On Sat, Oct 15, 2016 at 07:02:19PM -0400, Aaron Johnson wrote:
A concern with this proposal that I have not seen mentioned is that exit pinning would cause the Tor path itself to leak more information about the intended destination. For example, a destination could (possibly without malicious intent) pin a single exit that is otherwise unlikely to be used. Simply choosing that exit would thus make it appear much more likely to be visiting that destination from the view of an adversary that can identify the exit (e.g. by being chosen as the middle relay or by performing a congestion attack that identifies relays on a circuit). This gets worse when connections can be linked together as originating at the same client because without pinning it is unlikely to repeatedly choose the same exit (or from any small set of exits). Connections can be linked as originating at the same client by the guard (or anybody observing a guard) or by middle relays that observe the same guard being used in a short period of time, indicating activity by the same client.

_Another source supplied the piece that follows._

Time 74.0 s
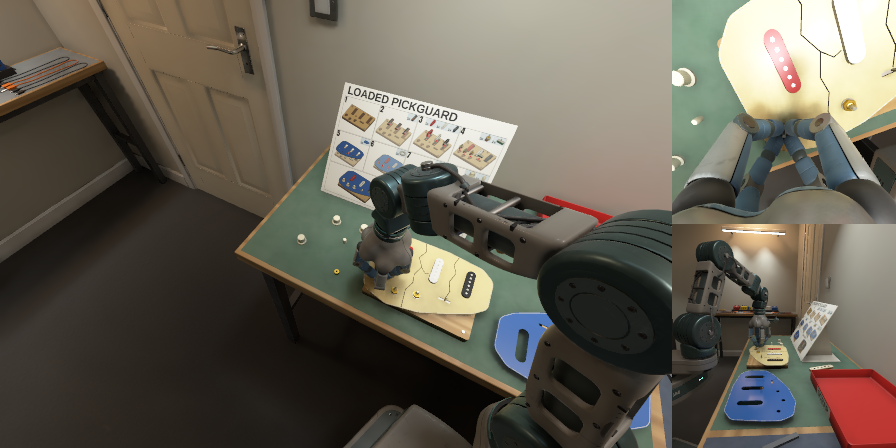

Whenever the Tor client gets told which exit to use for a circuit, it uses a 4-hop path for that circuit, i.e., it uses 3 hops like normal and then the fourth hop is the chosen exit.
Though it's actually more complex than that, because if it knows it'll be using a 4-hop circuit, the 2nd and 3rd hop are both chosen like middles, so "like normal" is not wholly true. It's effectively like choosing a 3-hop internal circuit and then appending your chosen exit.
So some of the attacks you worry about shouldn't work, but I bet some of them still would.